The BPMN metamodel needs abstractions because business modeling, and even process modeling, goes well beyond BPMN as a notation. A diagram-specific interchange format cannot meet the realities of a marketplace where BP, EA, and SOA methodologies are used together and will evolve over time. There are and will be other notations and other interchange formats. It is the job of the notation to be user friendly and provide a specific view that is comfortable for its intended users. It is the job of the metamodel behind the view to capture the semantics of the many views required for realistic architecture efforts.
For perspective, let’s remember the market’s most immediate concern is diagrams and serialized interchange, not metamodels. We have a fully standardized metamodel that supports user-friendly XML documents via XSD, has a mapping to BPMN 1.x notation, and in the next BPMN 2 submission will capture purely graphical information such as activity positions. We can get to an interchange format much more quickly with a BPDM-based approach than waiting for an entirely new metamodel to be developed, mapped to XML and notation, integrated with graphical information, and worked through the standardization process.
Conrad, Cory, Fred
Conrad (et al),
This is a question, not a comment: With BPDM, does the BPMN serialization describe the semantic or the notation? E.g., Would the XML for an implicit parallel split (2 unconditional sequence flows out of an activity) be the same or different from the case of AND-split gateway? In your understanding would that apply also to the IBM-SAP-Oracle one or not?
–Bruce
Bruce,
> This is a question, not a comment: With BPDM, does the
> BPMN serialization describe the semantic or the notation?
Serialization would be the XML documents, is that what you mean? Serializations are inherently notational, because they capture the diagrams being interchanged. They use the most concrete concepts only, rather than abstractions.

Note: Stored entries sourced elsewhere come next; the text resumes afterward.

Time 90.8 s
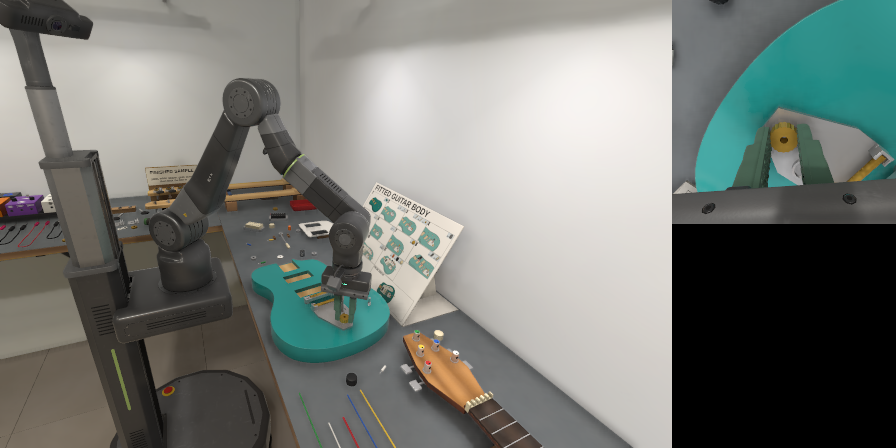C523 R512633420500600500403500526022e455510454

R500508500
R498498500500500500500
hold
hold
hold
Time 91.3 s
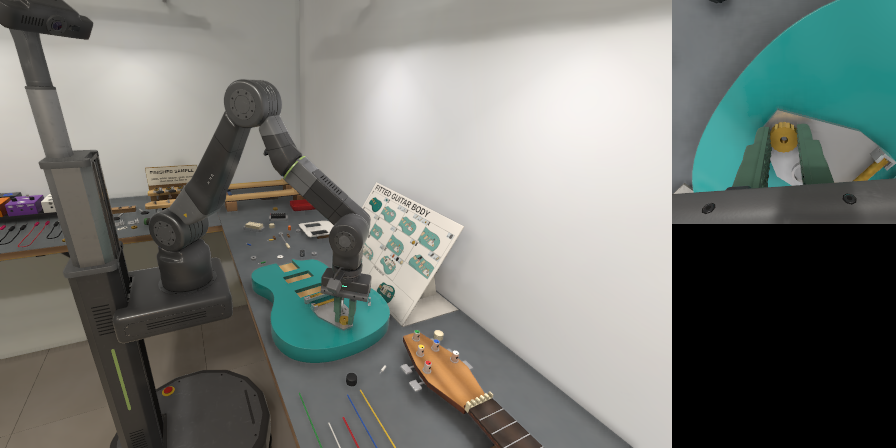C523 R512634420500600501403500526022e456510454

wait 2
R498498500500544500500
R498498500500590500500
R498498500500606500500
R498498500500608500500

Metamodels contain at least concrete concepts, because serializations conform to XSD or XMI generated from metamodels. Semantic metamodels, like BPDM, also include abstract concepts for semantic elements that are defined once and reused many times across the metamodel and in other metamodels. This facilitates uniform implementation and understanding of the specification, as well as integration with other tools in industrial, enterprise-wide architectures. This is critical for BPMN tools, since they need to work in a larger context of enterprise applications. The abstractions are not visible in the user’s XML documents, of course, because these are purely notational.

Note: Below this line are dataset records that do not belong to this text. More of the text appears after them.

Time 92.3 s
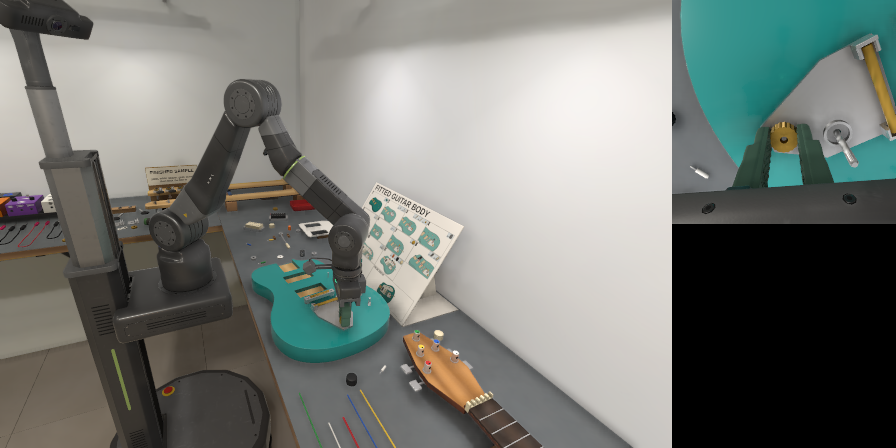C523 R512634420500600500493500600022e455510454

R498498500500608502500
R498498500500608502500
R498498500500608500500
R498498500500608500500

> E.g., Would the XML for an implicit parallel split (2
> unconditional sequence flows out of an activity) be the
> same or different from the case of AND-split gateway? In
> your understanding would that apply also to the
> IBM-SAP-Oracle one or not?
Both BPMN-S and IOS would capture the above cases differently, because metamodels must represent concrete concepts to support serialization. BPDM has the added benefit of providing abstractions of these concrete concepts, as described above. For example, BPDM has a single abstraction for the semantics that process definitions can occur (be performed/executed) many times. In the above cases, BPDM explicitly models that occurrences of the process (the individual performances/executions at certain times) will be linked to occurrences of other processes corresponding the activities connected by the gateways and sequence flows, and that the temporal order of these other occurrences will be as required by the gateways and sequence flows. Purely notational metamodels, such as IOS’, only represent that activities appear in the diagram, and have sequence flows and gateways between them. The meaning of this for actual occurrences left completely to textual description.